身前的青年像一具木偶,乖乖任他摆弄,喊他低头就低头,喊他抬手就抬手,就是不吭声。
半晌,姜笑终于把西装完完整整套在他身上,端详片刻,作出评论:“很帅。”
熨帖得体的西装使他整个人变得精神干练,双腿修长而身材挺拔,从莽撞生锈的铜锤变成了锋芒毕露的剑刃,不过头发太乱,看不见眼睛。
姜笑拨开他额前的头发,一顿,松开手,拍拍他的脸:“干什么这副表情?”
话音未落,靳寒舟已死死抱住他。
他眼眶湿润,狼狈地将脸埋进他的肩窝,闷声闷气说:“只有你关心我。”
姜笑既无奈又好笑,揽住他的腰说:“怎么会?你人缘不错,又强大,大家有事都喜欢找你帮忙,关心你的人也不少。”
“我不管!”
人缘再好又怎样,他喜欢的又不是别人,只有他爱的人关心他爱他,才会让他像三岁小孩在路边捡到糖,整个世界的春花都在瞬间绽开。
其余人都是麻烦,唯有姜笑叫他欢喜。
“你要永远爱我。”
不然他就去自杀,变成鬼也要日夜缠着他,入他的梦,吃他的精气,叫他永生永世忘不掉。
姜笑弯起唇角,怀里抱着个热腾腾的大暖炉,哪里能不爱?
偏头轻轻吻了吻他的耳垂,“好。”
姜悦正在房间来回踱步,一张脸严肃皱起,年纪轻轻非要挤出几条皱纹。少年亦换上小西装,模样与姜笑五成相似,线条更为凌厉,英俊帅气。

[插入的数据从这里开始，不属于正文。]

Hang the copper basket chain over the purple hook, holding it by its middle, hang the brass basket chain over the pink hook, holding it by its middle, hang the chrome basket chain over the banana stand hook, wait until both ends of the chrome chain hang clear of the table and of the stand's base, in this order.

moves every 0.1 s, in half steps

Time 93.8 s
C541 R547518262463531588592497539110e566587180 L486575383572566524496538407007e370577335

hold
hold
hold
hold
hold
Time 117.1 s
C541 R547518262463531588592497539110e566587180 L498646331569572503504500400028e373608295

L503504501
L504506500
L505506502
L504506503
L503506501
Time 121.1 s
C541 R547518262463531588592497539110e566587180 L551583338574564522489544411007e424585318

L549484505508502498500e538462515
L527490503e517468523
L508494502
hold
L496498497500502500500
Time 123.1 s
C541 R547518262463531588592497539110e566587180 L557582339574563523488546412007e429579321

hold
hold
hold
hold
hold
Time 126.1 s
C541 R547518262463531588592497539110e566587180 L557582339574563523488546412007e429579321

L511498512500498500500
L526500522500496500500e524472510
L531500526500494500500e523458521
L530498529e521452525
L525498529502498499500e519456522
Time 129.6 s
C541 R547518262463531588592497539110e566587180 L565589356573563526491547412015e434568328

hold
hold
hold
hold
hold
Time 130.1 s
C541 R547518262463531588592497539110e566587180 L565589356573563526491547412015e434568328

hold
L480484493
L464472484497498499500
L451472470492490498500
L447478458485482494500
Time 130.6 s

不过他十分焦虑,姜笑打开门,正好看见姜喜拿着一瓶子追在他后面着急喊:“阿悦阿悦,你别动,定型喷雾还没喷呢,你头发还没做好!”
“不喷不喷不喷!我不要!你会把我弄成锅铲!”
“怎么了?”姜笑过来,顺手把闹腾的弟弟按住。
姜喜一脸委屈,“他不让我帮他弄头发,那怎么行,阿悦这么帅,全副武装上场,只有头发没有打扮,那不就跟缺了一块门牙一样。”小姑娘天生就对这种事有一种执着,自己换上裙子,打扮得漂漂亮亮,非要孪生兄弟也和她一样好看。
“好了好了,我来弄,马上就好。”姜笑接过定型喷雾,十足怀念地说道:“你们小时候参加学校的晚会,都是我来帮你们打扮,尽可放心。”
姜悦挣扎:“我不!”
“你不?”靳寒舟的声音从天而降,一只大手按在少年肩上,冷冰冰地警告。
姜悦还是有点儿害怕,要是他让哥哥不高兴,靳寒舟准得揍他,抿了抿唇,乖乖坐好,低声说:“哥,我有点紧张。”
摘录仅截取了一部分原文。